A Amsterdam, le Comité local et le KMAN étaient intimement liés. Entre le 21 juin 1980 et le 6 janvier 1982266, les deux associations ont fait des communiqués de presse concernant les événements de Casablanca. Le 25 juin, le Comité a organisé une manifestation de protestation devant l'ambassade marocaine à La Haye et a remis à l'ambassadeur une pétition appuyée par la Fédération des Syndicats Hollandais (FNV) et les Syndicats Nationaux Chrétiens (CNV). Trois jours plus tard, une nouvelle manifestation a été organisée et a réuni 900 personnes. Fort de ce succès, le CCRM d'Amsterdam a réuni plusieurs représentants des organisations syndicales, politiques et ecclésiastiques de tout le pays. Au niveau local, le CCRM d'Amsterdam collabore avec la section locale du KMAN d'Eindhoven et l'association humanitaire Emmaüs. Ensemble, ils dénoncent les activités des Amicales à Maastricht, notamment l'agression au couteau commise par leur président et ses collaborateurs à l'égard de certains militants du KMAN. Les organisations syndicales néerlandaises proches du CCRM d'Amsterdam, ont organisé à Rotterdam une soirée suivie d'une table ronde avec des représentants d'Amnesty International.
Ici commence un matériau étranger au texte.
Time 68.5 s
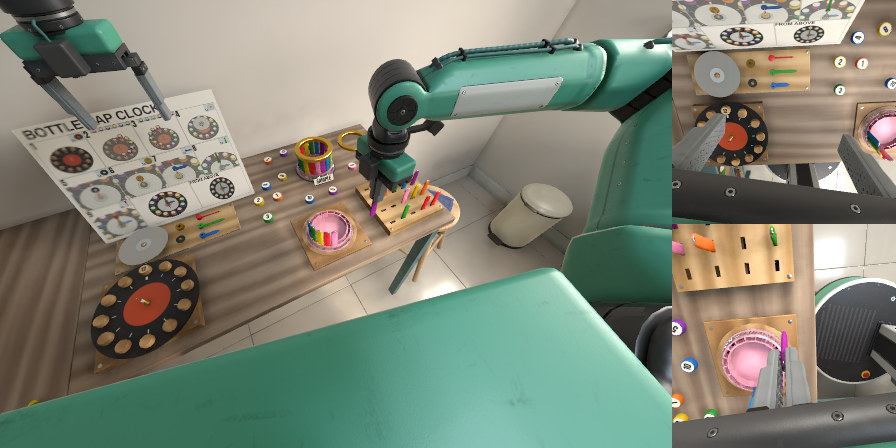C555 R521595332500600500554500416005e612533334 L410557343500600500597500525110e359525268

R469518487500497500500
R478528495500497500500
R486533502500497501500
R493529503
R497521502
Les CLCRM en Europe cherchent le plus possible à investir l'espace public, s'agissant de la répression politique au Maroc. Cet investissement se caractérise par des distributions publiques de tracts, ainsi que par une implication dans l'enceinte universitaire où, d'une part, les CLCRM défendent les droits des étudiants étrangers et, d'autre part, ils sensibilisent les étudiants du campus sur la vie politique au Maroc sous une perspective d'une solidarité internationale. Par ailleurs, les CLCRM distribuent leur bulletin d'information dans des librairies et travaillent à gagner l'opinion publique en leur faveur par des interventions radiophoniques sur la répression politique au Maroc. L'examen de ces premières coordinations permet d'affirmer que les CLCRM ont parfois maille à partir avec les problèmes internes des mouvements associatifs marocains.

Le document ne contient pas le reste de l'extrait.